Current Date:April 3, 2025

2 Analysts: We are waiting for these levels next week for gold price!

The price of gold closed the week with a small change last Friday. The most active December 2021 contract on a gold -term transaction basis is currently fixed at $ 1,750,60, which means net earnings of $ 0.80 (+0.05%) per day. For the weekly appearance of gold, market analysts Gark S.wagner and Christopher Lewis’ analysis and evaluations Kriptokoin.comWe have compiled for you.

The FED admitted that inflationist prints will continue longer than predicted.

The main incident, which significantly reduced gold on Thursday, was the publication of the FOMC meeting statement and the press conference of President Jerome Powell. The explanation of when the Federal Reserve will begin the tapering points out that the Tapering will start “soon”. It is now believed in the markets that an announcement on when the Federal Reserve will start the process of reducing monthly assets will be made in November and the tapering can begin on an early date like December.

According to Market Analyst Gark S.Wagner, the news that surprised market participants and gold investors was the newly revised “dot graph olan showing the estimates of the normalization of interest rates. The latest estimates reveal that there may be an interest rate hike next year instead of 2023. The federal reserve clearly states that the time schedules starting to shrink and starting to abolish the normalization of interest rates are clearly emphasizing that the timetables have different criteria.

The federal reserve also acknowledges that inflationist pressures will probably continue longer than predicted. The Fed focuses on maximum employment rather than inflationary pressures that make up primary, bilateral powers. Inflationist pressures continued to increase, as the CPI announced this month. It points to a 0.3 %increase between July and August.

“The Fed’s interest rate of raising interest rates faster, the price of gold gave a strong decline”

The report from the Bureau of Statistics of the Labor also states that inflation has risen to 5.3 %for 12 months ending in August 2021. According to the US Office Bureau of Statistics on Friday, “Consumer Price Index (CPI-U) for all urban consumers increased by 0.5 percent in July, increased by 0.3 percent in August. In the last 12 months, all Pencils Index increased by 5.3 percent before the seasonality was free of seasonality.” Analyst Gark S.Wagner, when they will increase interest rates for the first time since the start of the pandema 20 months ago, the Central Bank’s Tapering timeline under the logic underlying, this is probably this report and makes the following assessment:

The price of gold against the potential of rapid rise than the Federal Reserve of the Federal Reserve has reacted to a strong decline. The reason for this is that higher interest rates naturally increase the opportunity to hold gold that does not bring interest earnings to the investor. Gold is currently very sensitive to lower prices and technically lock and critical. Our technical studies show a fibonacci harmony between two data sets formed from daily graphics and the other from weekly graphics.

The analyst says that the longest data set has started in October 2018, when gold was traded at $ 1,171 until the current record level reached in August last year, when gold reached the summit with 2,088 dollars, and now the lowest level of gold is matched with the 38.2 %Fibonaci correction. Gark S.Wagner continues his analysis as follows:

It also matched the 61.8 %Fibonacci correction from the daily graph.
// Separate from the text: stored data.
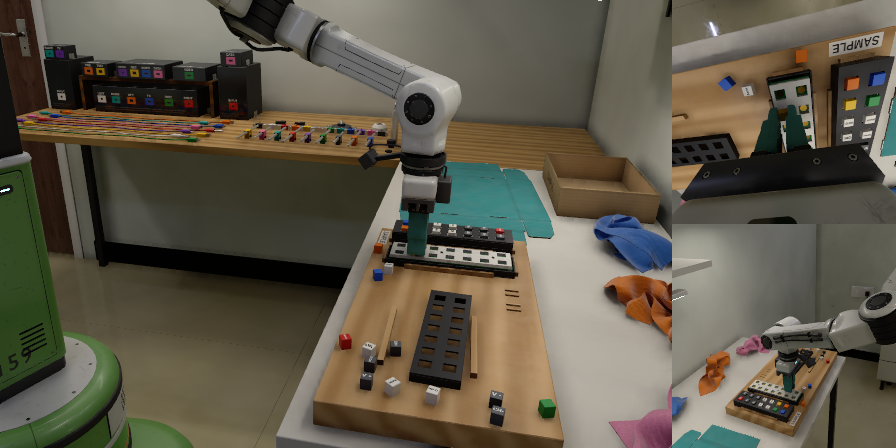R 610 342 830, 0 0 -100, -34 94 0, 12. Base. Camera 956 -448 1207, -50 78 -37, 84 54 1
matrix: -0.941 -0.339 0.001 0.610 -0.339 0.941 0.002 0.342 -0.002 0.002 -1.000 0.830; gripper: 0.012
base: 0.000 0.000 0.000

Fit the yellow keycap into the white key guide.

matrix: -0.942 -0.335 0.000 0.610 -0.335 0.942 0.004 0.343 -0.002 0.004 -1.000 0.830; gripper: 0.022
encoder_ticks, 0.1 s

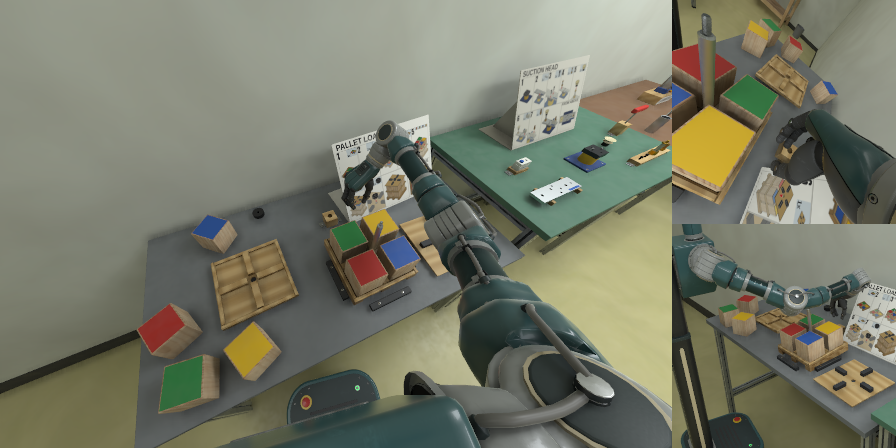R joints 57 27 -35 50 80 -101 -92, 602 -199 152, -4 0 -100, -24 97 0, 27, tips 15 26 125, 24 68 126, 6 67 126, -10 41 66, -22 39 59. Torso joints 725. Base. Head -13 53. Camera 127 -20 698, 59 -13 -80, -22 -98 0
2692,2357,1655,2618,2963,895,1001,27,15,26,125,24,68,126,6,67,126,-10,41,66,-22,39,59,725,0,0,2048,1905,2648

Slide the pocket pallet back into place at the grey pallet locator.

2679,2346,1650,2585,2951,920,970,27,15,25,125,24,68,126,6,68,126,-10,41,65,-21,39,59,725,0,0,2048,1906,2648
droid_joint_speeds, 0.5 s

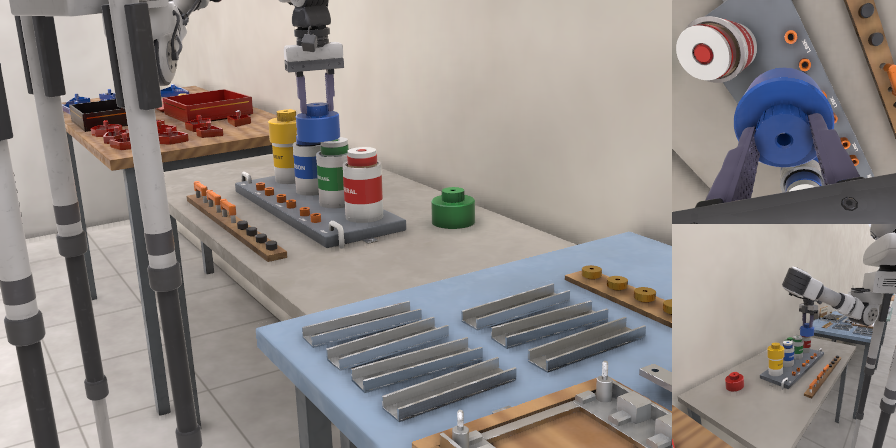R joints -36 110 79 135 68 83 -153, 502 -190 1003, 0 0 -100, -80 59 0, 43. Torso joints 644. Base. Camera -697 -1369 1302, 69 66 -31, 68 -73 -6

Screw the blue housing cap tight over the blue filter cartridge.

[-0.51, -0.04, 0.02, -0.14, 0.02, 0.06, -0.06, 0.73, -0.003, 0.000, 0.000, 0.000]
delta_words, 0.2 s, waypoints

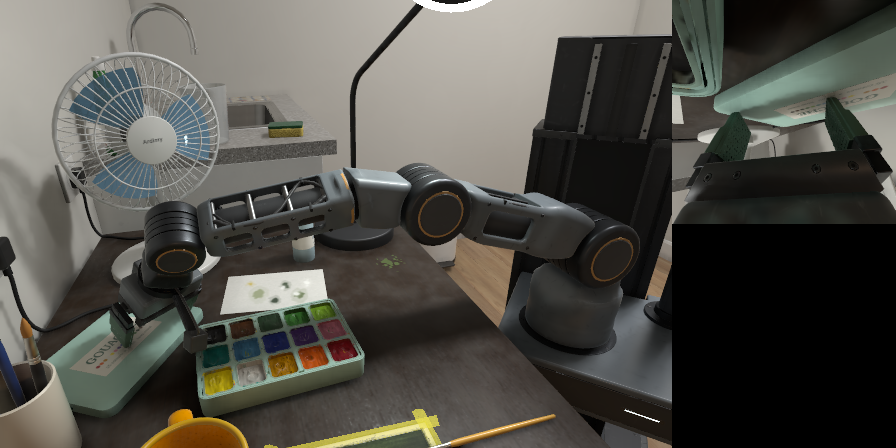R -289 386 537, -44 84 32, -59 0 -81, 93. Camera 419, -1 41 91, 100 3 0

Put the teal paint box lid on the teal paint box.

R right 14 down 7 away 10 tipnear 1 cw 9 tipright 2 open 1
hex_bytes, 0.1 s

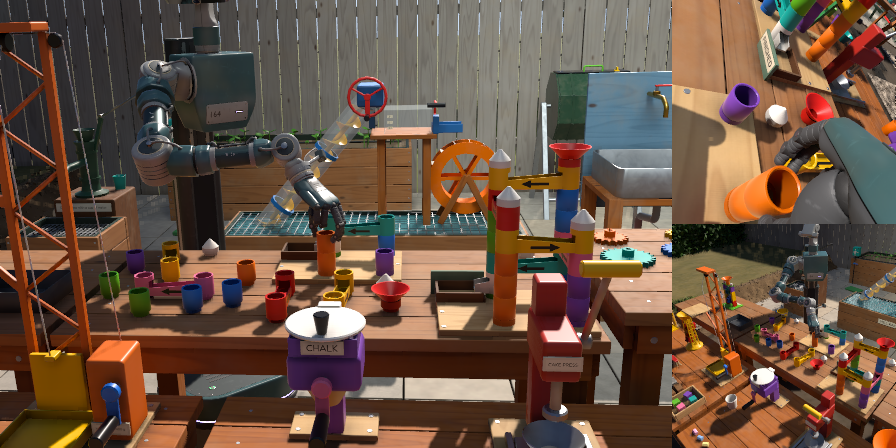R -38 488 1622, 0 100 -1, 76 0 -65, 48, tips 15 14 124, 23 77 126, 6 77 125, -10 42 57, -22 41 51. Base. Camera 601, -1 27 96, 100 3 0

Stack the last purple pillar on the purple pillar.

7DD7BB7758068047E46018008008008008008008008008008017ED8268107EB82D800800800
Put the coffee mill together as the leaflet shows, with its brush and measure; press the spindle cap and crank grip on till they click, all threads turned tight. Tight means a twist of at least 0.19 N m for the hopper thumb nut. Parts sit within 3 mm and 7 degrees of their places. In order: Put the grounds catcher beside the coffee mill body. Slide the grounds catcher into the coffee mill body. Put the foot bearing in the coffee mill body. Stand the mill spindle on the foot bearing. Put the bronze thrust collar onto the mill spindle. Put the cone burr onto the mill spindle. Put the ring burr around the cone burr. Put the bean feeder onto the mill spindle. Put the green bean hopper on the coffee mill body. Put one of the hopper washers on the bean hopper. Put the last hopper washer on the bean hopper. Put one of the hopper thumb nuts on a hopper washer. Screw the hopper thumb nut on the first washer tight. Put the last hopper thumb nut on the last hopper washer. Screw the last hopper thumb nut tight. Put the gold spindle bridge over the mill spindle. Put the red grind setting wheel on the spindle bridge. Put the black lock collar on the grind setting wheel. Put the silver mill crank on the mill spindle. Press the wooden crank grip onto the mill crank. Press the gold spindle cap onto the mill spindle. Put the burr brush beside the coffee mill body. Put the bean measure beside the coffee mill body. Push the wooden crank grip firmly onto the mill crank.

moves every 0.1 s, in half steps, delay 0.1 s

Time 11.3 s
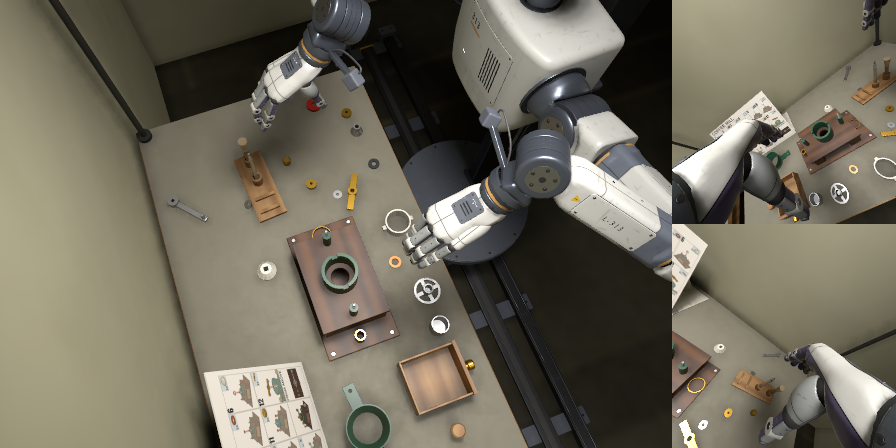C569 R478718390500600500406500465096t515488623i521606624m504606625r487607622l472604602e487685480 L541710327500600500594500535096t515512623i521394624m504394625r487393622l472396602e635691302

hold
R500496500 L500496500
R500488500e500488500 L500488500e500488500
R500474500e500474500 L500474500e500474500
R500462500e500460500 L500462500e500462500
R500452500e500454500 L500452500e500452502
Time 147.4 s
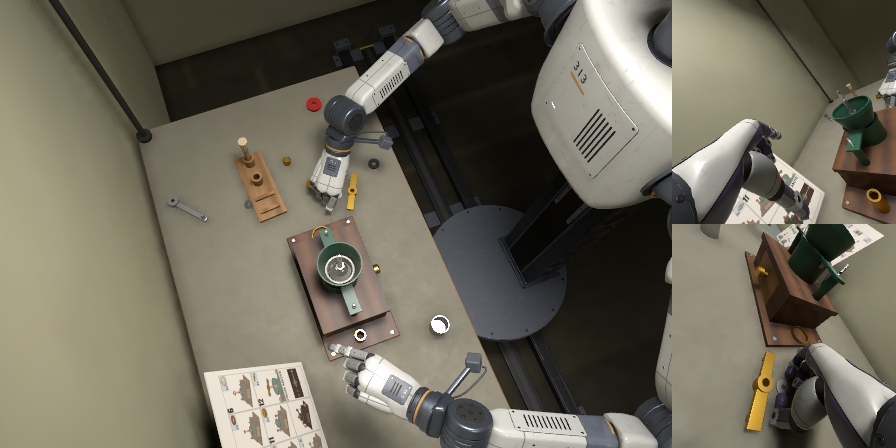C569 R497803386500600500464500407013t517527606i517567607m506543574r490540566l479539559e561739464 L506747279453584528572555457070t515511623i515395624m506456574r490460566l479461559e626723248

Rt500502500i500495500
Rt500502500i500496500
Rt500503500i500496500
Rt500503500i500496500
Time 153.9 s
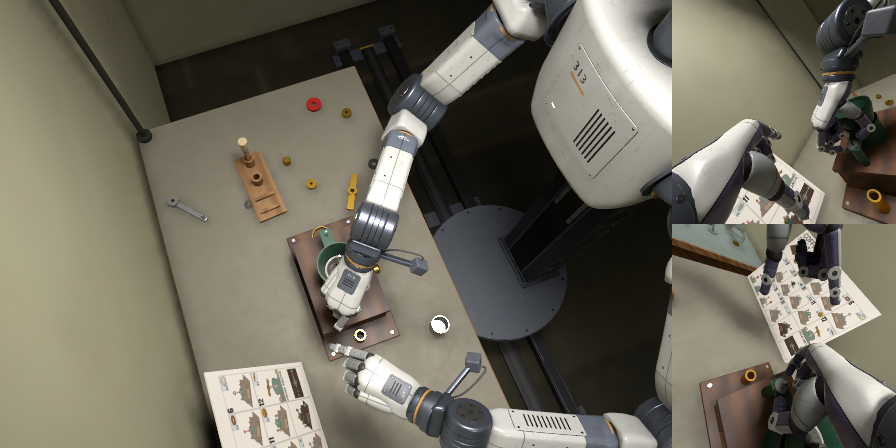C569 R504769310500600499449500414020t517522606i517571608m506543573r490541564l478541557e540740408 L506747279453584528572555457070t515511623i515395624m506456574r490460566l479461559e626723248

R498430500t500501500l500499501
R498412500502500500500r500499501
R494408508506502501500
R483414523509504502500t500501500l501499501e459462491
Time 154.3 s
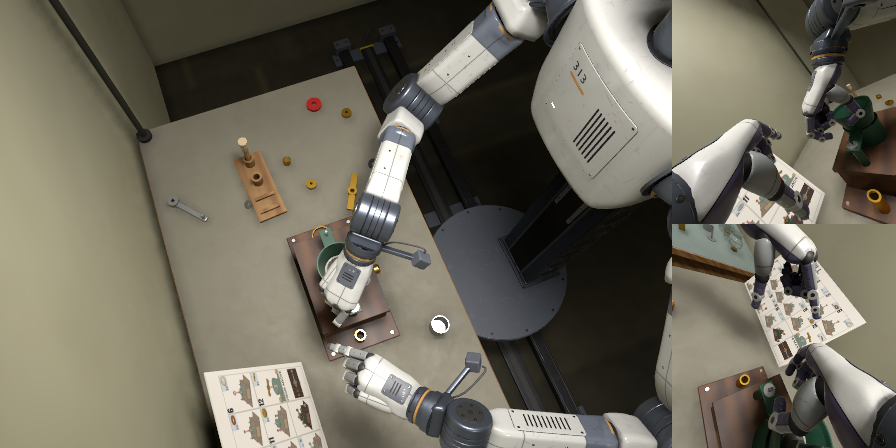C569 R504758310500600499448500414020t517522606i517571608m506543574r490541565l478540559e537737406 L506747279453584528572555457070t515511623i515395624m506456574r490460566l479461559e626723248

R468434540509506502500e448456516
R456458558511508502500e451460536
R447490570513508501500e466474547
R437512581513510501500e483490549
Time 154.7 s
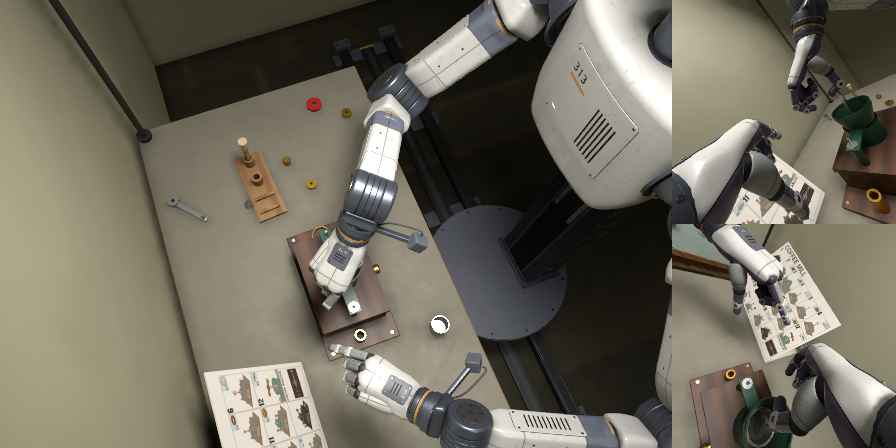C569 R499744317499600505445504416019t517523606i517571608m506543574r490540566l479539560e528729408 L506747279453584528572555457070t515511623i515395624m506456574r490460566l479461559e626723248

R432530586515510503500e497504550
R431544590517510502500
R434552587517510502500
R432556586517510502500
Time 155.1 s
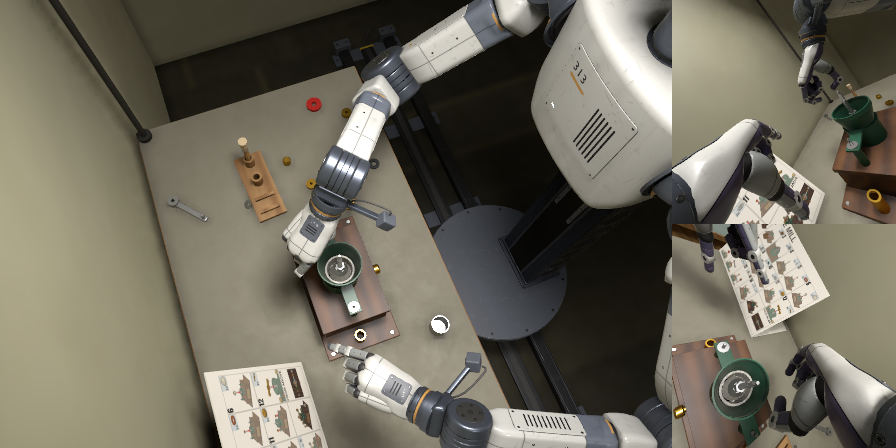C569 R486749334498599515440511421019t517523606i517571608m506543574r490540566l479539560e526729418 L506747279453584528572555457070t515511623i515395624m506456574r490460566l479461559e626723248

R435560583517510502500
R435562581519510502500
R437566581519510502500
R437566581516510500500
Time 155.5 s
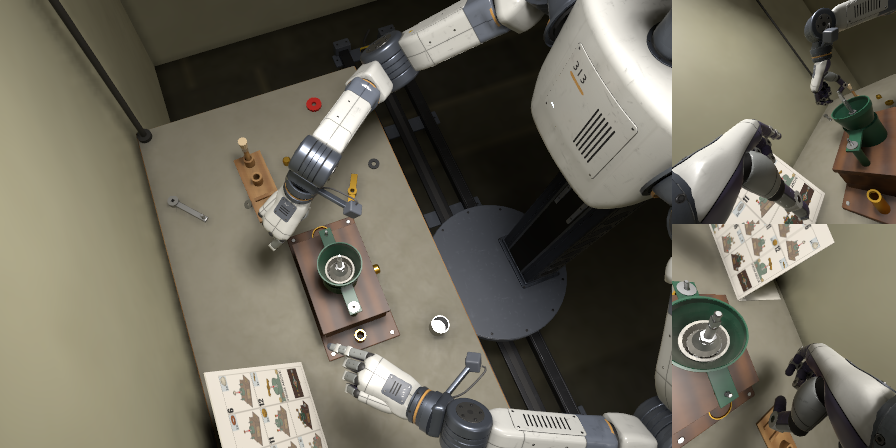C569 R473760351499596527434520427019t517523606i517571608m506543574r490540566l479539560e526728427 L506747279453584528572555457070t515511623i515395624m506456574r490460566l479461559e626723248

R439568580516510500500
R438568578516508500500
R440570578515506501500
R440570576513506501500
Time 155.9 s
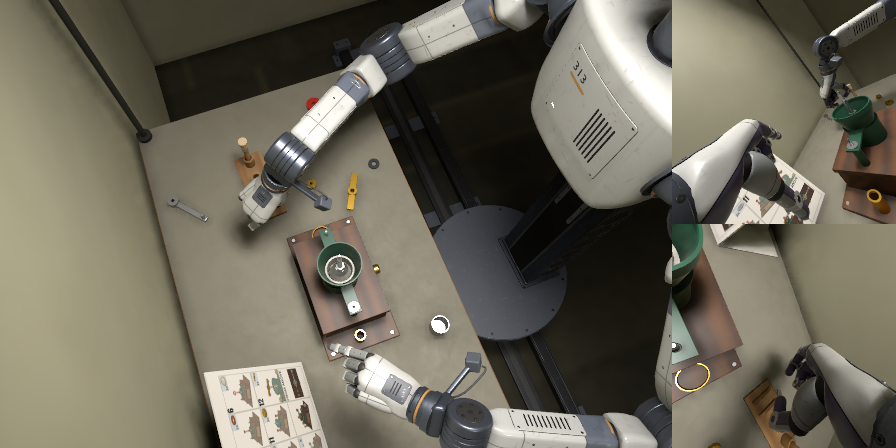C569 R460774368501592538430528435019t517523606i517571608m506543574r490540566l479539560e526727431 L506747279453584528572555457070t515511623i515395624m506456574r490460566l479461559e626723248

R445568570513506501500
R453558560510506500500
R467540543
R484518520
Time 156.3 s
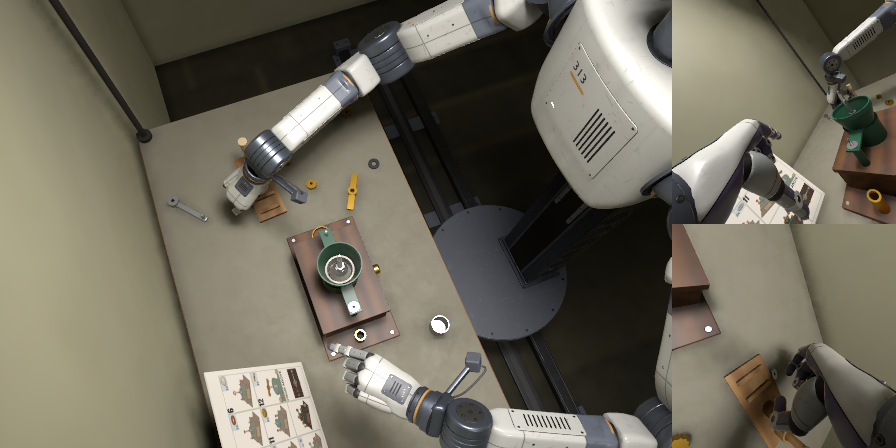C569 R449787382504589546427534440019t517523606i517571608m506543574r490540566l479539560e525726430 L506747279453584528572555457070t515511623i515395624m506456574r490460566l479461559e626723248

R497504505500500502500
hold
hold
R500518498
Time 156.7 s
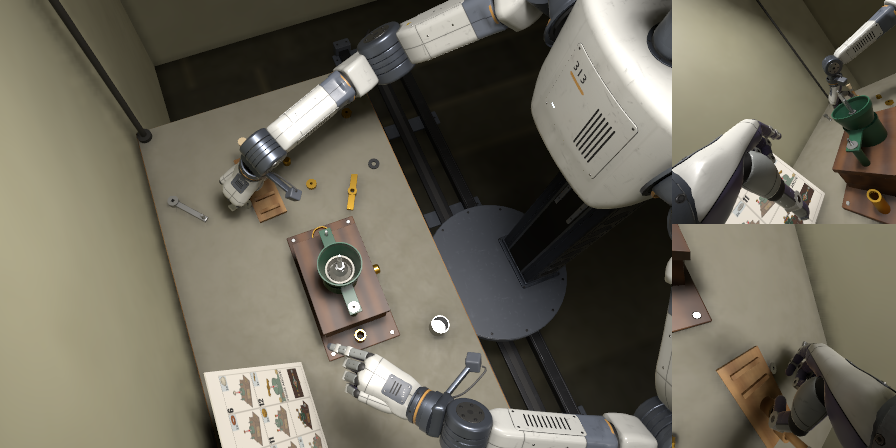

A fibonacci harmony occurs when two different data sets have the same price point for one of the key fibonacci numbers. This makes the price technically a much more critical level.

Christopher Lewis: The rise of the dollar can create reverse wind for gold price

According to market analyst Christopher Lewis, gold markets initially rose during the week, but failed in the EMA for 50 weeks, and at this point the market created an inverse hammer and therefore likely to break. Analyst points to the following technical levels for the gold price:

The level of $ 1,750 continues to provide support, and therefore, if we fall under it, then I think it is likely to fall to $ 1.680. Going below this level will pave the way for a big movement up to $ 1,500. On the other hand, if we go back to a break on the candle bar for the week, then we are likely to look at $ 1,835.

Christopher Lewis says that the US Dollar Index has a negative correlation with the gold price, and as a result, it is possible that the rise of the dollar will create the opposite wind for the gold price. On the other hand, if the market sees that the US dollar has fallen, it will rise to the gold markets that go to EMA for the 50 -week EMA, and go on it will add more momentum to this market and reveal the possibility of a break. Christopher Lewis makes the following evaluations:

The interest rates in the United States, of course, have a great impact on the gold price. Because increasing rates are a murderer for gold price. However, the market will probably continue to see that the 10 -year return correlation has entered into force. Nevertheless, this is definitely a market that seems ready to fall. For this reason, falling under the candle bar not only compresses this market, but also maybe a little aggressive.